Here are a couple more leaks, for good measure: today both CNBC and Huffington Post reported that Comey argued privately "that it was too close to Election Day for the US government to name Russia as meddling in the US election and ultimately ensured that the FBI's name was not on the document that the US government put out".

Trump has long praised Vladimir Putin, has business ties to Russia and has refused to condemn or even acknowledge that Moscow has had a hand in hacking American officials. On Monday evening, Slate published an investigation that alleges that the Trump Organization had a special server to communicate with Russia's Alfa Bank, while NBC reported that the FBI was conducting an inquiry into Trump's ex-campaign manager Paul Manafort's foreign business connections.

That left Democrats wondering why Comey, a Republican, felt that 11 days out from the election wasn't too close to it to announce the discovery of emails that may not belong to Clinton and that the FBI has not reviewed.

The bipartisan list condemning Comey's decision is long and growing: former Obama administration attorney-general (and Comey boss) Eric Holder called it a "serious mistake", Republican former attorney-general Alberto Gonzales called it an "error in judgement" while his successor Michael Mukasey called it an "unworthy choice", and Libertarian vice presidential candidate Bill Weld called it "disgraceful". Nearly 100 former prosecutors and DoJ officials signed an open letter criticising Comey.

Mukasey was among those who thought Clinton should have been indicted for her use of the server.

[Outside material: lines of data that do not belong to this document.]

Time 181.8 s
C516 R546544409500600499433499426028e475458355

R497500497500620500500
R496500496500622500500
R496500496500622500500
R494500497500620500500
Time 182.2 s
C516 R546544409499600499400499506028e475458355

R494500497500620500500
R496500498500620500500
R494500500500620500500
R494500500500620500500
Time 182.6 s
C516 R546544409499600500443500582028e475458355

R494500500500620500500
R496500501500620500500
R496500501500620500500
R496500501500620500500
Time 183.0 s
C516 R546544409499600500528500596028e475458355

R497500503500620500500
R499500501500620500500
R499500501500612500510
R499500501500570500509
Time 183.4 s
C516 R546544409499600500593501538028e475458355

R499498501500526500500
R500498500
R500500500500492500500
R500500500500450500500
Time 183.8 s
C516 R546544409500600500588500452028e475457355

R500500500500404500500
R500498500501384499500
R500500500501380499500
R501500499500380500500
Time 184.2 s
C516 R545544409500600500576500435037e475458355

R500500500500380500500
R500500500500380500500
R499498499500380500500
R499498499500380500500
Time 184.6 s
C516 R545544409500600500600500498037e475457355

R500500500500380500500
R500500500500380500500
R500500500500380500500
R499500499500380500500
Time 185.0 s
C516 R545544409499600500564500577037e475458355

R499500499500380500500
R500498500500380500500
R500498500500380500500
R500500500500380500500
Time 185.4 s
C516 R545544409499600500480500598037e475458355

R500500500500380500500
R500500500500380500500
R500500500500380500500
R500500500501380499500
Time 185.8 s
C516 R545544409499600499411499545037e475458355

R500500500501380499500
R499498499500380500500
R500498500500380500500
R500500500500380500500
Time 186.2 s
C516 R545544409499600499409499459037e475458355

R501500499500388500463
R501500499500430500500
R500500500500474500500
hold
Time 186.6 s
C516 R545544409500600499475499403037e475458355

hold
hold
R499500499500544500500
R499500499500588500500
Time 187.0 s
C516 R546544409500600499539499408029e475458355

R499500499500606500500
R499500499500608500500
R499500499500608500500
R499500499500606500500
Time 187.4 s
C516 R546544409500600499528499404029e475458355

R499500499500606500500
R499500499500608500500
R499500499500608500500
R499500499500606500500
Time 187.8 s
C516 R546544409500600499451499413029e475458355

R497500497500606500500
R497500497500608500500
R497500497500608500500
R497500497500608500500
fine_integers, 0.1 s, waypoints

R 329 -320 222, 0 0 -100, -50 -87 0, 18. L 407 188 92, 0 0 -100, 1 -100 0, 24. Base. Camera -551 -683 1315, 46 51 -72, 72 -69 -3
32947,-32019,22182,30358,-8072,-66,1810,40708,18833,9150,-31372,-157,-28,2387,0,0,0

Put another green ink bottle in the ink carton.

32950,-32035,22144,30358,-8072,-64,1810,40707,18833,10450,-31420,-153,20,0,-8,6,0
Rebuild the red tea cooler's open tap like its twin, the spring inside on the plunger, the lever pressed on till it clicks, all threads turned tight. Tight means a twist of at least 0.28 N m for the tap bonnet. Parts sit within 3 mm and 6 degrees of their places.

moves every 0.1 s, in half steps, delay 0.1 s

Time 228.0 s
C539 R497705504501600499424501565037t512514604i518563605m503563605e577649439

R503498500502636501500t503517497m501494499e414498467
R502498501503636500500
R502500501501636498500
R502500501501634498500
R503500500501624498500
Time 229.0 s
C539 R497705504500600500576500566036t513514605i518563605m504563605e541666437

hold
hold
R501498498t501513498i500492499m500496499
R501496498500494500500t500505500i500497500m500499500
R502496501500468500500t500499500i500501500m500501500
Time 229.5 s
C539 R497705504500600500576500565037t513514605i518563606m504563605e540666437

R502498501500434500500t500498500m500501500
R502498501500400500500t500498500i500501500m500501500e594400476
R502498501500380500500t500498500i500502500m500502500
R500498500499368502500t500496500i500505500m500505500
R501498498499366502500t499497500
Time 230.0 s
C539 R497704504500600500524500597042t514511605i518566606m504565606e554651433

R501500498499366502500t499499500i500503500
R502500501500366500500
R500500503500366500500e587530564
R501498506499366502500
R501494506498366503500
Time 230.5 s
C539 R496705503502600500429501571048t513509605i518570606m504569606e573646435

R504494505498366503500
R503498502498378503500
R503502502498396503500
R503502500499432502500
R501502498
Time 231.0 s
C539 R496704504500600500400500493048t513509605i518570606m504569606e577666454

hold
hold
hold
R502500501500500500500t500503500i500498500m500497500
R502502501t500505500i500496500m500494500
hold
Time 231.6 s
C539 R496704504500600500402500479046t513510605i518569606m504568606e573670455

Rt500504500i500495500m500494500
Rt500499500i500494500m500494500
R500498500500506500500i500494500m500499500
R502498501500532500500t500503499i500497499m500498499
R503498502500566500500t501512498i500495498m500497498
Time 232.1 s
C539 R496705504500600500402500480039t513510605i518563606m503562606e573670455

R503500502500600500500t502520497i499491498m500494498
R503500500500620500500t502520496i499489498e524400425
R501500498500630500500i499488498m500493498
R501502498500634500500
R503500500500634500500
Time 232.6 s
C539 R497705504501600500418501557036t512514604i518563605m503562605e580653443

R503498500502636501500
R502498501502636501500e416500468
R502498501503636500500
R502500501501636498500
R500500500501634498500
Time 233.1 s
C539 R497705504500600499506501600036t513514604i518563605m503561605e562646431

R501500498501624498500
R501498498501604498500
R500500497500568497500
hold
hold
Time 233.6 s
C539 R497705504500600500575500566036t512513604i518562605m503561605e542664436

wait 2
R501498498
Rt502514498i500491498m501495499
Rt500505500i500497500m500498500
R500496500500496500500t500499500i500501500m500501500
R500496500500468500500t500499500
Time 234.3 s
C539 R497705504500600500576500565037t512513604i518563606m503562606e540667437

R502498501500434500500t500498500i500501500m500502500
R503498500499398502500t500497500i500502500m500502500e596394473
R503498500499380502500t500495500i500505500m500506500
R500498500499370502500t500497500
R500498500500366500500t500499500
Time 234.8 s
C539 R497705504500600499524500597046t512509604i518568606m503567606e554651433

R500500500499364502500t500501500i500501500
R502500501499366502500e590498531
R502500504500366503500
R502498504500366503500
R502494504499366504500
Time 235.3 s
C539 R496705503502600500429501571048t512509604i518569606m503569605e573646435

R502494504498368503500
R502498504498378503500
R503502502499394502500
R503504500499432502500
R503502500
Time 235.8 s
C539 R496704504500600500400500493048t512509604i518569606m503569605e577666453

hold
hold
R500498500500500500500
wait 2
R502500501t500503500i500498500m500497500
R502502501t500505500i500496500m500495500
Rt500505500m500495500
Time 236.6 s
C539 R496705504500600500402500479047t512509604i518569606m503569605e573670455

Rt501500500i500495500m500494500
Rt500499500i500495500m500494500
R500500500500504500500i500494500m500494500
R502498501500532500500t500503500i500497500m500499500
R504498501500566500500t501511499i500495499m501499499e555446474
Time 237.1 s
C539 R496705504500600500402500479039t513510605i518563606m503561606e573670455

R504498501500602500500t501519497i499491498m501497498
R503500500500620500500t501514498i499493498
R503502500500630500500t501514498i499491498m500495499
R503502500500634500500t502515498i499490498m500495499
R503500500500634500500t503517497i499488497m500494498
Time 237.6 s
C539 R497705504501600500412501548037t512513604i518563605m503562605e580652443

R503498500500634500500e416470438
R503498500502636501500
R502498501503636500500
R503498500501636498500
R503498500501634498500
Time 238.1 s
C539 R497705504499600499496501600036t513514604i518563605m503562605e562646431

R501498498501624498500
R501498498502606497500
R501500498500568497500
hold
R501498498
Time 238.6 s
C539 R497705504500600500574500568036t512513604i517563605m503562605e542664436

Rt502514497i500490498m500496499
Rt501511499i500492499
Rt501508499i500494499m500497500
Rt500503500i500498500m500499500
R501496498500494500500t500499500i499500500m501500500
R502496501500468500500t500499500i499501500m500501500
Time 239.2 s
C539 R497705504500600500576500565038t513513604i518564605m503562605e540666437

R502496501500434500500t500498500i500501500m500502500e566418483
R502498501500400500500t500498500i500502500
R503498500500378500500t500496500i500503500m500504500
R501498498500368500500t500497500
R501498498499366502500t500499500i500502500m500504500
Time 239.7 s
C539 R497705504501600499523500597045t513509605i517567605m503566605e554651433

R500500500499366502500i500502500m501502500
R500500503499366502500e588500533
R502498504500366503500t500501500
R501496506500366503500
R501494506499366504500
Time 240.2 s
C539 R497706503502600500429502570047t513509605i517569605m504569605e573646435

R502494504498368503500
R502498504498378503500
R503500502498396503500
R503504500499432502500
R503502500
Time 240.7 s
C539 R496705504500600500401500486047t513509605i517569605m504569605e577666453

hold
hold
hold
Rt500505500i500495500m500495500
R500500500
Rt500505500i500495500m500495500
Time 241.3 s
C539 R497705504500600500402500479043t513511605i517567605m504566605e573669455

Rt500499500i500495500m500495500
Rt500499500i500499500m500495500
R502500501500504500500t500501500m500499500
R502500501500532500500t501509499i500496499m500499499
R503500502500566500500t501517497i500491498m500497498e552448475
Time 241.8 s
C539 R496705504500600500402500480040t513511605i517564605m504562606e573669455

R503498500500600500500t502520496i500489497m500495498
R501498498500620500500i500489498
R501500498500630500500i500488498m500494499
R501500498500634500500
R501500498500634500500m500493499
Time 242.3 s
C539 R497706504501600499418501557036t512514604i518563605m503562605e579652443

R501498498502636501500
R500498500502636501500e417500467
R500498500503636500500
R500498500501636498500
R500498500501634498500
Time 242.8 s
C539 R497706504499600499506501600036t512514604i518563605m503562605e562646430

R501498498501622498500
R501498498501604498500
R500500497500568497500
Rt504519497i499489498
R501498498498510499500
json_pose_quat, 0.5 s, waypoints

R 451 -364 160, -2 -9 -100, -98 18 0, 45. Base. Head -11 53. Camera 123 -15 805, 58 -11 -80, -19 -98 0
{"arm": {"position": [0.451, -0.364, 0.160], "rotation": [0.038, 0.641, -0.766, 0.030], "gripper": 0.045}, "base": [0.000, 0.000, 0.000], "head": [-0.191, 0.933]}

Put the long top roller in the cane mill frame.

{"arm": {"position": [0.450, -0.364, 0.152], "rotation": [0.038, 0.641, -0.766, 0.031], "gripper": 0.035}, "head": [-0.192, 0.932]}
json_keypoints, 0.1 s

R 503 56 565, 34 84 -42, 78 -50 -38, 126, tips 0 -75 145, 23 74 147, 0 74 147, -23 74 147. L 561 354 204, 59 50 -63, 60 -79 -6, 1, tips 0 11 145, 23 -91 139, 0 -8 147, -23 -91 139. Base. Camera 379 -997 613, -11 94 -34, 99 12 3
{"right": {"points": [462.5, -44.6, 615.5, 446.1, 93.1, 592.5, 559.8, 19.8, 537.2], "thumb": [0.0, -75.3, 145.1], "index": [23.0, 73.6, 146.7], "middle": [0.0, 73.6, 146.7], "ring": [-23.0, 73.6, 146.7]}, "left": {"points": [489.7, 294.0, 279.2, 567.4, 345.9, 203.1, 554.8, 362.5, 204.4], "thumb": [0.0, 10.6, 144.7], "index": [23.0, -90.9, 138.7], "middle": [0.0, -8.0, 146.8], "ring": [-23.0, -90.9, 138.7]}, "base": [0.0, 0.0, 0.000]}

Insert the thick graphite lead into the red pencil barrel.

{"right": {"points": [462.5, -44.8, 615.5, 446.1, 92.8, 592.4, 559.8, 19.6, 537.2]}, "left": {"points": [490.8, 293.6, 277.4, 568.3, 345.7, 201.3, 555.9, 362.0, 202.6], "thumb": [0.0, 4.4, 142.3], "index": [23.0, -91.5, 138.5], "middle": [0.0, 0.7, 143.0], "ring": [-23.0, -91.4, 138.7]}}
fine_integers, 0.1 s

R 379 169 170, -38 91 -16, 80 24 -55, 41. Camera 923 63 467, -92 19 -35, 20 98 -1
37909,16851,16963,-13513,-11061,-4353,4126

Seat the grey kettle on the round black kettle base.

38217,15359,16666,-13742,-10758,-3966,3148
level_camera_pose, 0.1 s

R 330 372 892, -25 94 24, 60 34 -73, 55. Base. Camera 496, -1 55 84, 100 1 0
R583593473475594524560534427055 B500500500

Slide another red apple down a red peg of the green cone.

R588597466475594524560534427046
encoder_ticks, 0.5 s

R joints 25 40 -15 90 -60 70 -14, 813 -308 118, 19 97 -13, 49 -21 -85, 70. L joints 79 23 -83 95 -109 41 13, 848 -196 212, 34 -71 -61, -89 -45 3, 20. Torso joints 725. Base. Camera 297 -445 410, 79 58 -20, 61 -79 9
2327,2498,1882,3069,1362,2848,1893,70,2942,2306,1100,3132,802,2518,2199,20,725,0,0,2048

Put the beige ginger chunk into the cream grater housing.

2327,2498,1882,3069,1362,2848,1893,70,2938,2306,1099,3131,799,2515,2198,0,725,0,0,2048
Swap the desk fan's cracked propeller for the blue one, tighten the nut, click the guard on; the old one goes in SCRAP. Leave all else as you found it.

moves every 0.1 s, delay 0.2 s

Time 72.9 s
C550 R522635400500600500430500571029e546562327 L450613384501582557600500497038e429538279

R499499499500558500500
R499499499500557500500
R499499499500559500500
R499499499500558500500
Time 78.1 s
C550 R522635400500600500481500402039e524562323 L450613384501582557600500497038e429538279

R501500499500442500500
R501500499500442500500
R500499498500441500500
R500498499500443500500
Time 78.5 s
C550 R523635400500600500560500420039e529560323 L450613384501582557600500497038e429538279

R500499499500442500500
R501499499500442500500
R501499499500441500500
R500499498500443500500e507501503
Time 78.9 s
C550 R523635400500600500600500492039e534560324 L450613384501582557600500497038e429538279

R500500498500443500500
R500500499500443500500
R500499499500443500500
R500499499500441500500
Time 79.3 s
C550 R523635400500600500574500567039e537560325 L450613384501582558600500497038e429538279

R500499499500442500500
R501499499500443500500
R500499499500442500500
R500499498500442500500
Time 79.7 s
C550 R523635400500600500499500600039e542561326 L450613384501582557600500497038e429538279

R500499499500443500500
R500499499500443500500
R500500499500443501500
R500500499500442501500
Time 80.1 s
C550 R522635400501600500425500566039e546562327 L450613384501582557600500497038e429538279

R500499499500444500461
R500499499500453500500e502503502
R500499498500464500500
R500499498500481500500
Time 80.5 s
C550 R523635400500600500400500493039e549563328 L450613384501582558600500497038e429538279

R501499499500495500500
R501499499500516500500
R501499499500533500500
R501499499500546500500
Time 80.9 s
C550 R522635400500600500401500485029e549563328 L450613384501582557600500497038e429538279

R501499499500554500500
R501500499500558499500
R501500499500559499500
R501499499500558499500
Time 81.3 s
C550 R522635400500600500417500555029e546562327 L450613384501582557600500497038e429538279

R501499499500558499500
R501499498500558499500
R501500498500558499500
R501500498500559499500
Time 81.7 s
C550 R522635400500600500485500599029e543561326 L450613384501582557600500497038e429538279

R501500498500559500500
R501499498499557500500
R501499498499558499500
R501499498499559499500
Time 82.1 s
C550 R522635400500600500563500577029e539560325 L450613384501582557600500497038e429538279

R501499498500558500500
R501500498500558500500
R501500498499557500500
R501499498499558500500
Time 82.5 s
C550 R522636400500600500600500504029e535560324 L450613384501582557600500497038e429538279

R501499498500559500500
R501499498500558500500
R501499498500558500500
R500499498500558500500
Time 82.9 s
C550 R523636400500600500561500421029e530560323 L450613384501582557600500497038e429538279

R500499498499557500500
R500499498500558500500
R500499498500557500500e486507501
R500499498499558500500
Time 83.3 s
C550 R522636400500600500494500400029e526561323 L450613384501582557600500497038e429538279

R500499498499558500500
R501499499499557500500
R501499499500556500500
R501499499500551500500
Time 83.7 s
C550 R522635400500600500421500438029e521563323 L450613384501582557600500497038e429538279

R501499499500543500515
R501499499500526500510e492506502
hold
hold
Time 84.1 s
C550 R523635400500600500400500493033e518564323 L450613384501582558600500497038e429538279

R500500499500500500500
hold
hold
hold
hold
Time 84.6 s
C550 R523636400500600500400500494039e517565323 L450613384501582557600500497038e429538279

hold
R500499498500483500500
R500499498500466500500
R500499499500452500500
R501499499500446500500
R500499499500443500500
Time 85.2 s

He was joined by other surprising critics, including Jim Jordan, the de facto leader of the anti-establishment group in the House - and no Clinton fan - who said it was "not the right thing to do". The Washington Post has a roundup of at least 10 other Republicans who have slammed Comey's move.

Regardless of views on Comey's conduct, the proverbial cat is out of the bag - and the question now is what type of impact it could have on the election.

Based on the (very early) polling the answer seems to be: not much (so far).

The NBC/SurveyMonkey weekly tracking poll released this evening found Clinton with a 47-41 lead over Trump during a survey conducted during the two days after Comey's letter - the same lead she held in data from the five days prior. The Politico/Morning Conult poll conducted entirely after the letter's release gave Clinton a 3-point lead in a 4-way race - the same as its poll conducted before the disclosure. ABC/WaPo and YouGov, similarly, reported little effect. Nate Cohn writes in the New York Times that polls are likely to swing - but the fundamentals of the race probably won't change.

That makes sense. Clinton's email issue has been largely baked in for months: people who think it's a problem don't support her already, and the latest flareup is unlikely to convince anyone who has decided to vote for her to suddenly swing to Trump.

Still, it's clear the race has been tightening recently, as Republicans who abandoned Trump in the wake of the release of the tape in which he brags about sexually assaulting women come back home. And the renewed focus on Clinton's emails could depress Democratic turnout, hurting both Clinton and down-ballot Democrats.

That may be why the Clinton campaign is renewing focus on what she says is the danger Trump poses - including with an ad that references the iconic 1964 "Daisy" commercial in order to question his ability to handle nuclear weapons. They are also sending top-tier surrogates like Elizabeth Warren, Bernie Sanders, the Obamas and running mate Tim Kaine out to energise the base in the final week.

Kaine will hold a rally in Arizona entirely in Spanish as the campaign makes a push to flip reliably red Arizona on the strength of the state's growing Latino population, which overwhelmingly supports Clinton. With black voter turnout down from 2012, Clinton will need Hispanics to turn out in droves. So far, they seem to be outperforming last cycle's numbers - but it remains to be seen whether those numbers will hold.